Trump’s North Korea Gamble Is a Real-Time Experiment
Here’s how the president’s bets look when viewed through the lens of behavioral economics.
It may be difficult to discern given the high baseline of histrionic pronouncements by the White House, but President Trump’s policy toward North Korea is one of escalating claims for success. While non-proliferation experts and diplomats have cautioned that the administration needs to be more realistic in its expectations, the administration has been doing the exact opposite. Trump’s method has been described by a prominent New York Times expert on nuclear issues as “a bold and innovative approach.” Which is true: The president’s approach to foreign policy is an adventurous one that has not been attempted in American foreign policy for at least 70 years.

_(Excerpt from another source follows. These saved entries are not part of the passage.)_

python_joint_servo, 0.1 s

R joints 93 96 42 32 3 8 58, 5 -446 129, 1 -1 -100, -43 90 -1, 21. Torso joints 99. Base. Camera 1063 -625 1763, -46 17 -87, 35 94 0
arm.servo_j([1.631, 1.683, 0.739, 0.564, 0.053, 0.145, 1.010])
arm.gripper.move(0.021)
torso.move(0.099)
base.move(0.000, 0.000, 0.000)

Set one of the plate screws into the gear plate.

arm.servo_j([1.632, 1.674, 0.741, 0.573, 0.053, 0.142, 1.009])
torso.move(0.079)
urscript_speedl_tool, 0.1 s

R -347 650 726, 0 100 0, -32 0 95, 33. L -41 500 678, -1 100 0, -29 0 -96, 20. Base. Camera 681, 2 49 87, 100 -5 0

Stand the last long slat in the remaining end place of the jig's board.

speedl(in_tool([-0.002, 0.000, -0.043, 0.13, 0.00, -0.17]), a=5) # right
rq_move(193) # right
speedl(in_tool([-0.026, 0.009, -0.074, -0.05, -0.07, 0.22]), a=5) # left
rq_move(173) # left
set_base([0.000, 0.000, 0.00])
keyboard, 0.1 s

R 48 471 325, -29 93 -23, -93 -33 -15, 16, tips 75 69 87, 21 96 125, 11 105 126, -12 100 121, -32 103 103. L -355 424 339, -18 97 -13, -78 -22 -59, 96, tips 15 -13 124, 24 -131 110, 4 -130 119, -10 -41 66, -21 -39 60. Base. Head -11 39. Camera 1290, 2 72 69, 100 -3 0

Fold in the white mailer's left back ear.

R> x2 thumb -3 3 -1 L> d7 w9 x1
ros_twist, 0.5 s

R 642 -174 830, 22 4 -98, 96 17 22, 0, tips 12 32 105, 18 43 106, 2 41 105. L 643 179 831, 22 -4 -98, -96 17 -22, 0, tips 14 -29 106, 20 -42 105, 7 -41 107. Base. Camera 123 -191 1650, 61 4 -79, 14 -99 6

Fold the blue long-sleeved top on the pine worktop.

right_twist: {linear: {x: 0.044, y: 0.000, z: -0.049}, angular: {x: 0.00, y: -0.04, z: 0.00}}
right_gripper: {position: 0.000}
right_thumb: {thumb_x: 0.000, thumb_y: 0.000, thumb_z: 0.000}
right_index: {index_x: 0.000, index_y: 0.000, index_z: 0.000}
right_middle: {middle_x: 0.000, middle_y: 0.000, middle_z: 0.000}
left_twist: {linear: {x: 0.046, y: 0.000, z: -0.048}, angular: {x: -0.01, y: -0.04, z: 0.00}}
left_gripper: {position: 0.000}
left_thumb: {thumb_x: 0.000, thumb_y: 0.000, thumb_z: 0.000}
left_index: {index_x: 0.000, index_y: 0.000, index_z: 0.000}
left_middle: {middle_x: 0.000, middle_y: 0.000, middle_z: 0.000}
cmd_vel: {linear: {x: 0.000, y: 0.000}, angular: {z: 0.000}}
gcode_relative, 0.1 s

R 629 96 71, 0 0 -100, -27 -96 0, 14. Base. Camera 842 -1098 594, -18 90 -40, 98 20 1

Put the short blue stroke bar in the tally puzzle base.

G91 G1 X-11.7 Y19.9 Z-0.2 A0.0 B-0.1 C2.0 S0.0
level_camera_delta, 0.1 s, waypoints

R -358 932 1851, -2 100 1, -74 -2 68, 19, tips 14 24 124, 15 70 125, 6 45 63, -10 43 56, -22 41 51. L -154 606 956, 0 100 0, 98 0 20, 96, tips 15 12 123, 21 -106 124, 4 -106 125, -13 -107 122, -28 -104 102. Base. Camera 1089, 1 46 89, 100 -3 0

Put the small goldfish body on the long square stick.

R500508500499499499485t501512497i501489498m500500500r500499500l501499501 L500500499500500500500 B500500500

In fact, it calls to mind Daniel Kahnemann and Amos Tversky’s prospect theory in behavioral economics. So much so, that it may be considered a real-time, real-world experiment.
Prospect theory explores how people make decisions under considerations of varying risk. It also explores whether winning streaks and losing streaks really exist. Its major finding (for which Kahnemann and Tversky were awarded the Nobel Prize in economics) is that we tend to see “risk-aversion in choices involving sure gains and risk-seeking in choices involving sure losses.” That is, people are more risk-tolerant when attempting to regain what has been lost. So, a gambler who is winning will then confine herself to more probabilistically likely outcomes (safer bets), thereby increasing the likelihood of continued gains (a winning streak). But a gambler who’s losing will grow increasingly desperate to replenish her losses and make riskier bets.
It’s instructive to review the evolution of Trump’s North Korea policy in this light. His opening gambit was a long-odds bet that “maximum pressure” could precipitate that country negotiating away its nuclear weapons. When that failed to produce the intended result, Trump belittled North Korea’s leader, then bombastically threatened “fire and fury,” then impulsively agreed to a first-ever bilateral summit with that same leader, then advanced the notion that he (Trump) would deserve a Nobel Prize for Peace, then indulged in flattery of Kim Jong Un, then instructed the Pentagon to develop plans for withdrawing U.S. forces from Korea, then allowed his administration to claim the deal with North Korea would parallel Libya forsaking its chemical weapons, then called off the summit in a most unusual letter for the annals of diplomacy, then portrayed the cancellation as a negotiating tactic and dispatched envoys to North Korea to work out details for the summit.
Now, the summit is being revived with even more sensational expectations. Secretary of State Mike Pompeo described the meeting as a “once-in-a-lifetime opportunity to change the course for the world.” And the U.S. is making even greater demands, with Pompeo expanding the call for “complete, verifiable, and irreversible denuclearization of the Korean Peninsula” so that it includes not just weapons, but also North Korea’s fissile material, its nuclear infrastructure, and its long-range missile capability, including rocket engines and space launch vehicles.
To put it simply, Trump has a tendency to double down. He makes more outlandish claims when the truthfulness of his statements are challenged. He increases demands when they go unmet. He makes problems bigger when he can’t get what he wants. For example, having failed to force better terms out of Canada and Mexico in NAFTA negotiations, Trump has escalated from trade talks to trade war, levying tariffs of 25 percent and claiming national security necessity against America’s neighbors and closest allies.
Kahnemann and Tversky’s theory indicates that if Trump continues to rack up losses, his demands will become more and more exaggerated. It will not be enough for him to meet with Kim Jong Un—it will have to be the most important meeting of heads of state in history. He may even be willing to barter away American advantages in order to get any deal that allows him to claim success.
While big thinkers bemoan the lack of an American “grand strategy,” our foreign policy successes have resulted not from outsized bets, but from cautiously capitalizing on opportunities. Not from aggressively advancing ideology, but from letting many opportunities pass and taking only those which maximize potential gain at a minimum of risk. And that approach is antithetical to President Trump, especially since he doesn’t appear to be winning.